[Life and Letters of Lord Macaulay by George Otto Trevelyan]@TWC D-Link bookLife and Letters of Lord Macaulay CHAPTER VI 78/218
How utterly at variance these principles are with reason, with justice, with the honour of the British Government, and with the dearest interests of the Indian people, it is unnecessary for me to point out.
For myself, I can only say that, if the Government is to be conducted on such principles, I am utterly disqualified, by all my feelings and opinions, from bearing any part in it, and cannot too soon resign my place to some person better fitted to hold it." It is fortunate for India that a man with the tastes, and the training, of Macaulay came to her shores as one vested with authority, and that he came at the moment when he did; for that moment was the very turning-point of her intellectual progress.
All educational action had been at a stand for some time back, on account of an irreconcilable difference of opinion in the Committee of Public Instruction; which was divided, five against five, on either side of a controversy,--vital, inevitable, admitting of neither postponement nor compromise, and conducted by both parties with a pertinacity and a warmth that was nothing but honourable to those concerned.

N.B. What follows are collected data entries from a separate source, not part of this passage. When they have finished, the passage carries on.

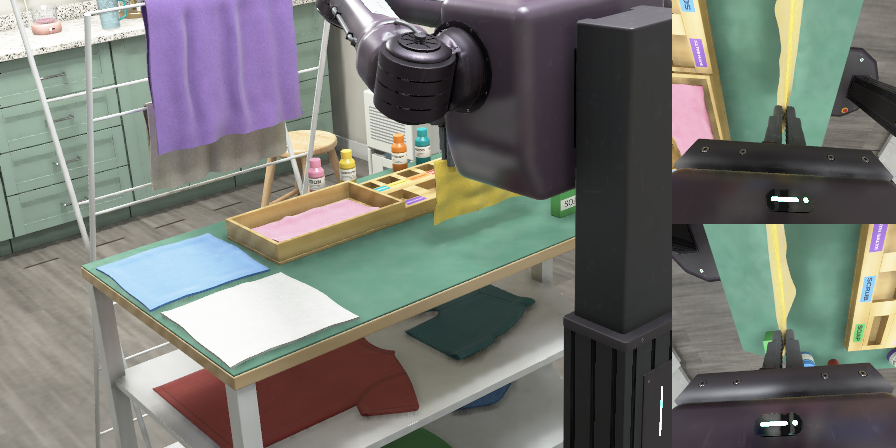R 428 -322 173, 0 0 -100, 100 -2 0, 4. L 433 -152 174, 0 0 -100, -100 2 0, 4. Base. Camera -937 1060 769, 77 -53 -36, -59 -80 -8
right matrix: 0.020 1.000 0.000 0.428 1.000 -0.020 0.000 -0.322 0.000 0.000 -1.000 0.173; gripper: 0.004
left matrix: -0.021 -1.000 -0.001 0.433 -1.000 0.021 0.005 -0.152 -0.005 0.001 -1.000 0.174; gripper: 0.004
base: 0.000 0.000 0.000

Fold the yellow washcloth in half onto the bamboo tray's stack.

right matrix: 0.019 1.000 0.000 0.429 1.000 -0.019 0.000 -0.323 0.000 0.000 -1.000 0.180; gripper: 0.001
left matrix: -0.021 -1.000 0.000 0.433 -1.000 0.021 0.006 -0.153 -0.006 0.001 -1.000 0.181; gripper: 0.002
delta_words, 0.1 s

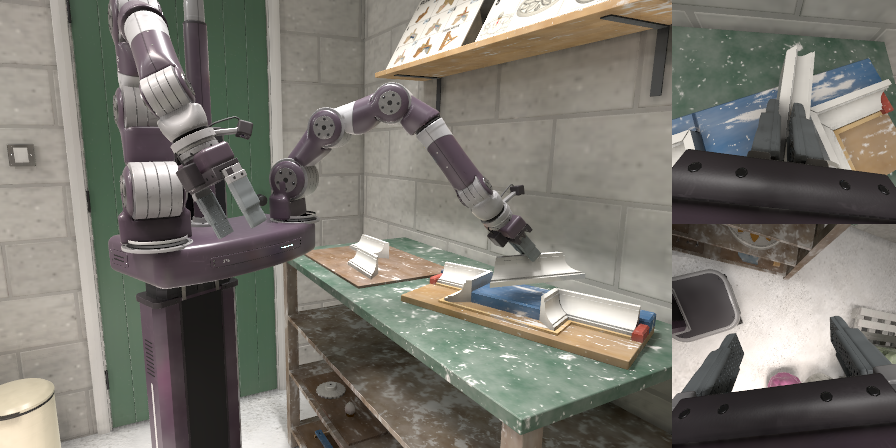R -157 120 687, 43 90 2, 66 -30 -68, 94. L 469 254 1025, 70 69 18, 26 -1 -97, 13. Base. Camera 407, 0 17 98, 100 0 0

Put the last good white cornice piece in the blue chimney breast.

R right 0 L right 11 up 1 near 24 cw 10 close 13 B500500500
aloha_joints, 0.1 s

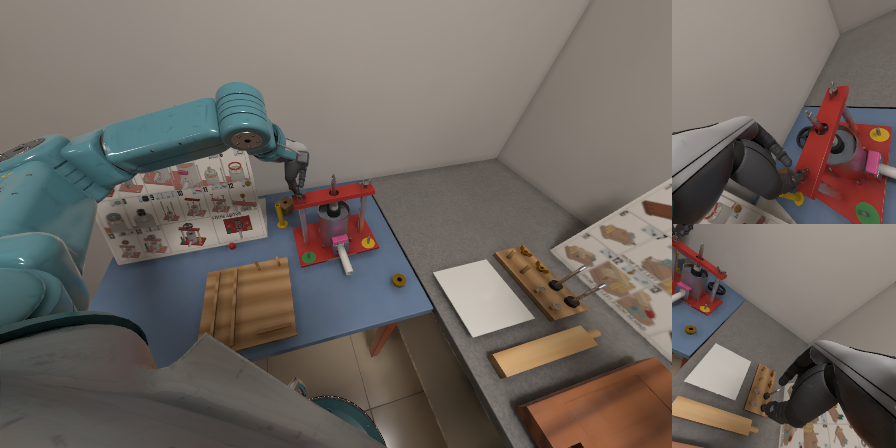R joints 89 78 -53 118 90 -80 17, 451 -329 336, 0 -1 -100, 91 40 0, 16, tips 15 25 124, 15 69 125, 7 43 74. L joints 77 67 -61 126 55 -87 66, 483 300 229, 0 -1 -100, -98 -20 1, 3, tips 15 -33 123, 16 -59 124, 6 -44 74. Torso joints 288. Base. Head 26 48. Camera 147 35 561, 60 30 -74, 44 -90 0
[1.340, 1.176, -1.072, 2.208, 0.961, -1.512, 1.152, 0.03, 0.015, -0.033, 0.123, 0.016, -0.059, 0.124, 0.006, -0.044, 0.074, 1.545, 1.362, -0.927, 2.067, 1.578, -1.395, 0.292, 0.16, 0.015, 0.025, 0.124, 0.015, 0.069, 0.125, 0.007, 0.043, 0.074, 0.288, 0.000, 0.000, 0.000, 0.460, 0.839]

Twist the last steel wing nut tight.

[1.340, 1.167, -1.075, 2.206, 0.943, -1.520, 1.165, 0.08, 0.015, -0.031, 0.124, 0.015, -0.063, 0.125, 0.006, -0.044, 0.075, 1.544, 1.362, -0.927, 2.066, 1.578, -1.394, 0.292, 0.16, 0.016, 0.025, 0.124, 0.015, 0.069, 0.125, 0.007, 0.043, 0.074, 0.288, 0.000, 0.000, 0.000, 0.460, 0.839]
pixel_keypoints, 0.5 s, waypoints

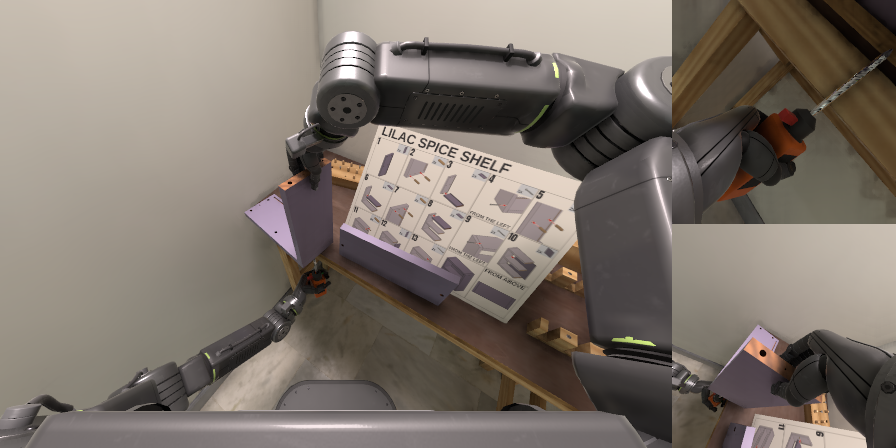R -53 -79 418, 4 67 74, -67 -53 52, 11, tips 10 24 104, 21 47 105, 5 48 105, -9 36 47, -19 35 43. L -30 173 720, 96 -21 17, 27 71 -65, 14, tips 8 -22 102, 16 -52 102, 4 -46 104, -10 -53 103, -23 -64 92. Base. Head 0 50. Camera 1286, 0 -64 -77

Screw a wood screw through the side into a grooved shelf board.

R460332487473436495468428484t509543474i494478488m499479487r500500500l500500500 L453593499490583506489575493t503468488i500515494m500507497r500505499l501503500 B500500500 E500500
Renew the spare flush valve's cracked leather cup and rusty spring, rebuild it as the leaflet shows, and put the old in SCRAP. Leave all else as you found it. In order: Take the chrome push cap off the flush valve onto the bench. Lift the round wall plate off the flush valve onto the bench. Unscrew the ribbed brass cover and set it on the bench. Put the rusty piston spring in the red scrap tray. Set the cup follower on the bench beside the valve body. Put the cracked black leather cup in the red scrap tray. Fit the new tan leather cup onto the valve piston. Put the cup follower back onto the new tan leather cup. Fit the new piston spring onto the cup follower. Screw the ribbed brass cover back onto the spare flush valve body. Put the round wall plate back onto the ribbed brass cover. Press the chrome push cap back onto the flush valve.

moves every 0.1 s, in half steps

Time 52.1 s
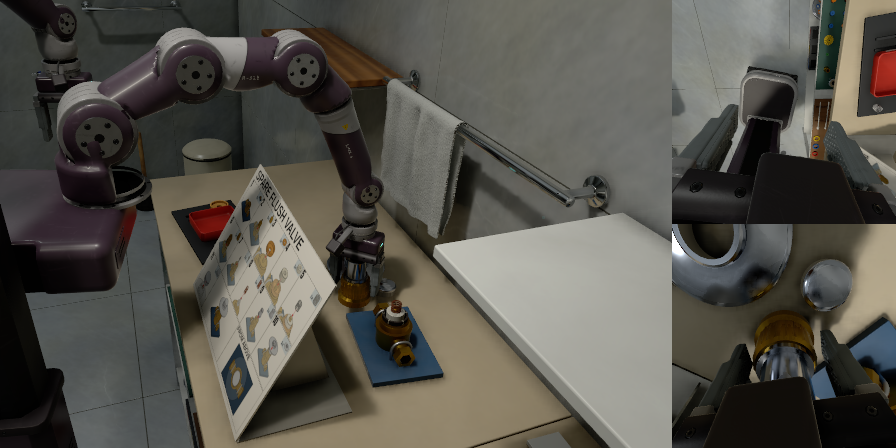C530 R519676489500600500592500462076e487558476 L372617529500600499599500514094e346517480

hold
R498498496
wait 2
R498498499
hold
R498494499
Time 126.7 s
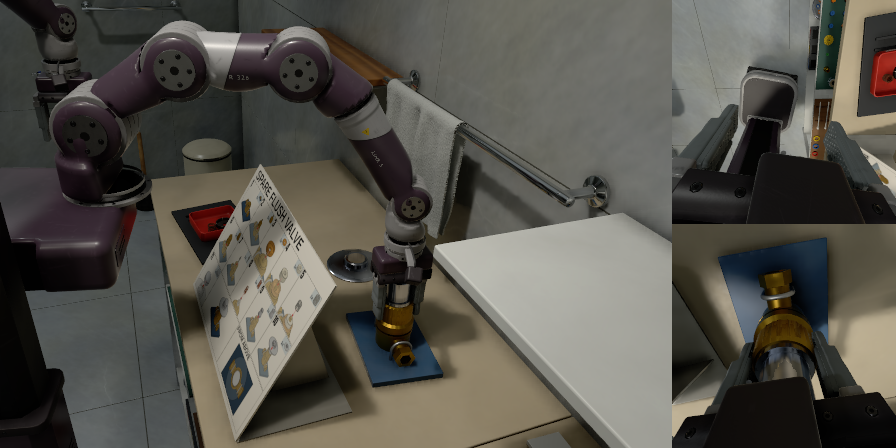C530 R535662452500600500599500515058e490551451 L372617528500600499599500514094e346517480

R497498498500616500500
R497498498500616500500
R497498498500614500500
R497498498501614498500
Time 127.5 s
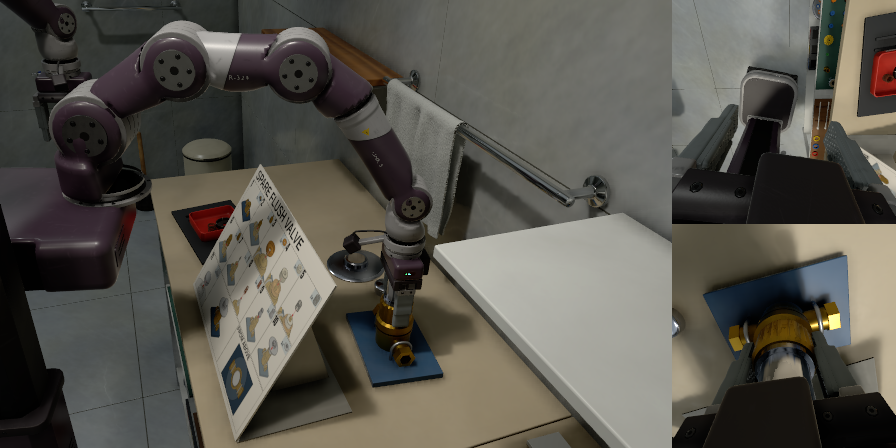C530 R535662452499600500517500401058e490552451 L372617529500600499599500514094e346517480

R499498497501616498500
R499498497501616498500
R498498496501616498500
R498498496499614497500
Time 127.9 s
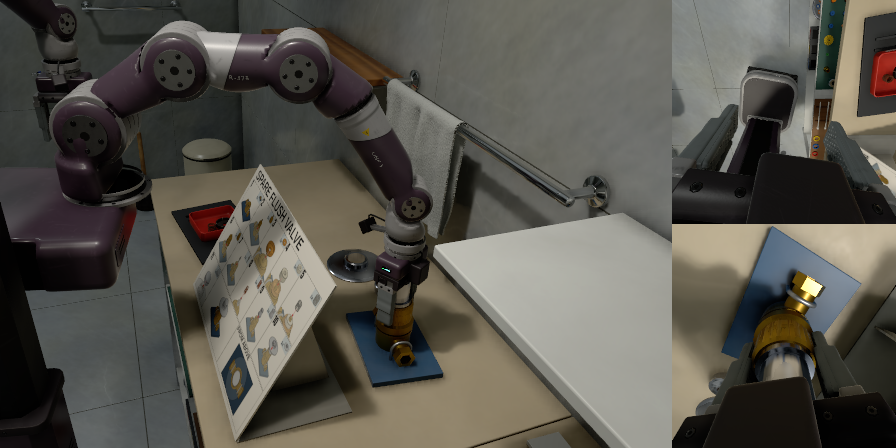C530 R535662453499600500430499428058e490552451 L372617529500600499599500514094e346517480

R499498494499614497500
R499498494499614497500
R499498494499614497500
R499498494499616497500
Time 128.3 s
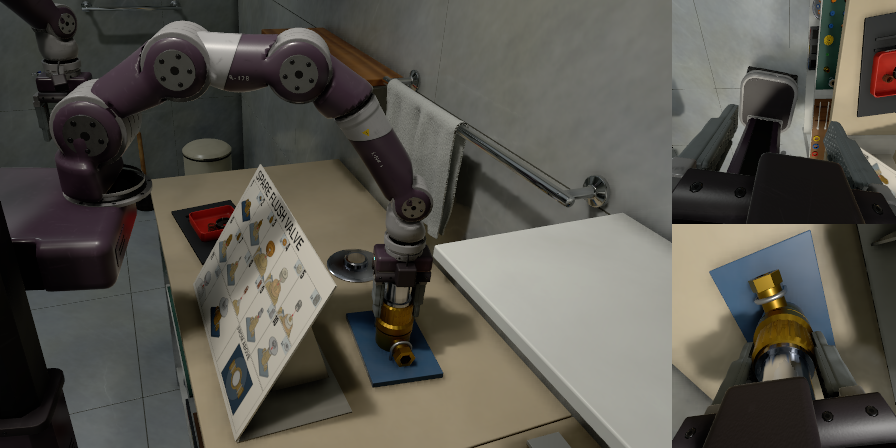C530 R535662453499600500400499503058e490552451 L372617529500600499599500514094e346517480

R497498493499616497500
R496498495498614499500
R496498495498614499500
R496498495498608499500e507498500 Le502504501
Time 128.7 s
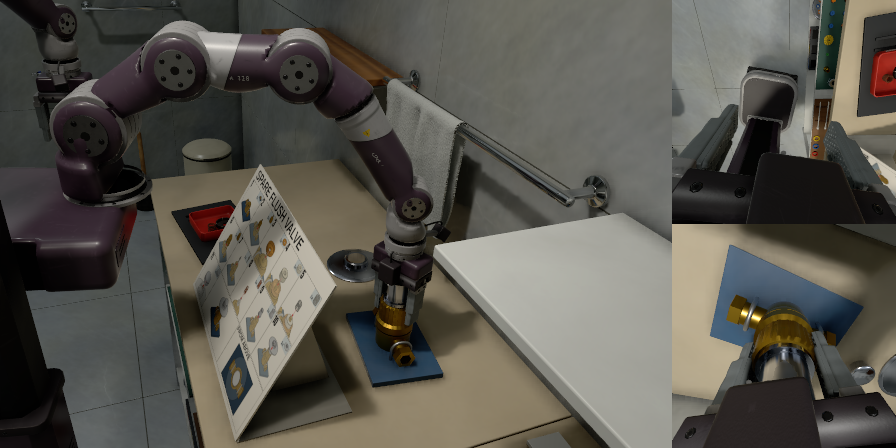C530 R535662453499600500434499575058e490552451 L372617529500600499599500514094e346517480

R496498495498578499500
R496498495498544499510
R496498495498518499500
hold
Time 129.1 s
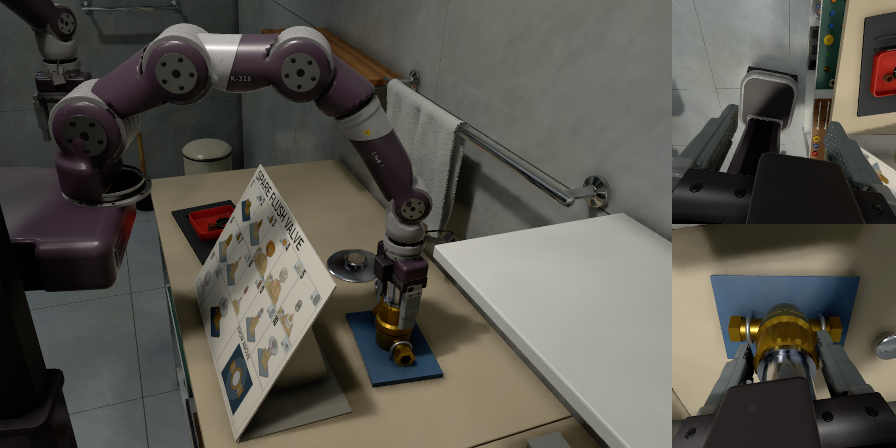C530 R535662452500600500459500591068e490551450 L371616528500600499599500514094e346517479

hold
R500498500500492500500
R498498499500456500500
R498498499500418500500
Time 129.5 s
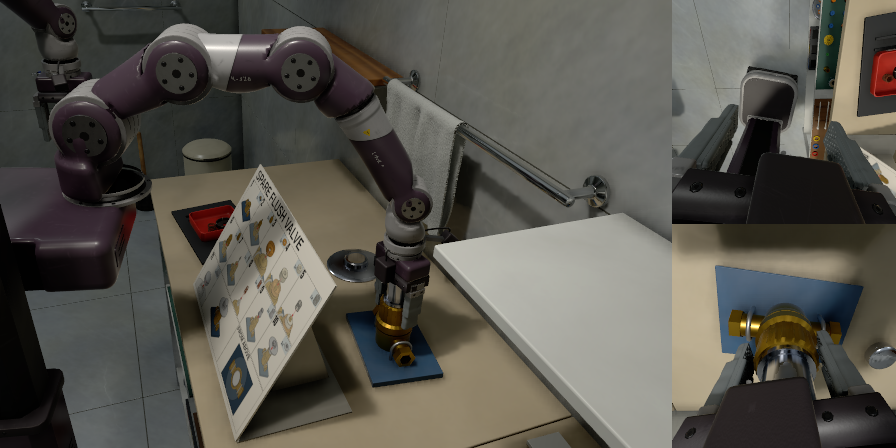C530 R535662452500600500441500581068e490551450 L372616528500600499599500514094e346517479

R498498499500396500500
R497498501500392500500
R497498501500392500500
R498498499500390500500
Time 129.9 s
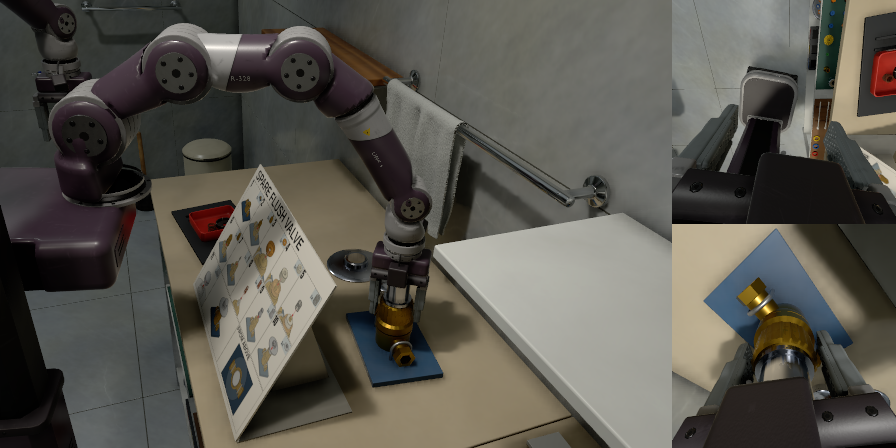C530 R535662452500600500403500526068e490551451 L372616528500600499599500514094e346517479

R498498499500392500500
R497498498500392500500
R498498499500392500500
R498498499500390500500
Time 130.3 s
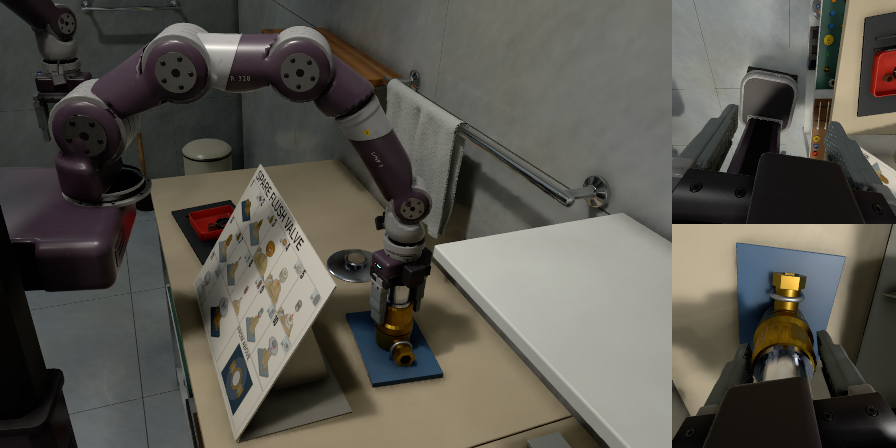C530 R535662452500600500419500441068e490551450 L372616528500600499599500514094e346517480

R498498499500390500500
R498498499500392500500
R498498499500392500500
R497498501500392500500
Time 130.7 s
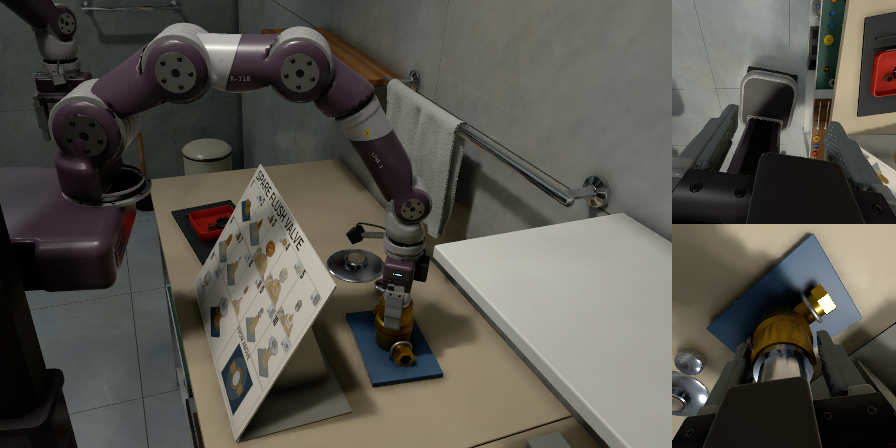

Half of the members were for maintaining and extending the old scheme of encouraging Oriental learning by stipends paid to students in Sanscrit, Persian, and Arabic; and by liberal grants for the publication of works in those languages. The other half were in favour of teaching the elements of knowledge in the vernacular tongues, and the higher branches in English.
On his arrival, Macaulay was appointed President of the Committee; but he declined to take any active part in its proceedings until the Government had finally pronounced on the question at issue.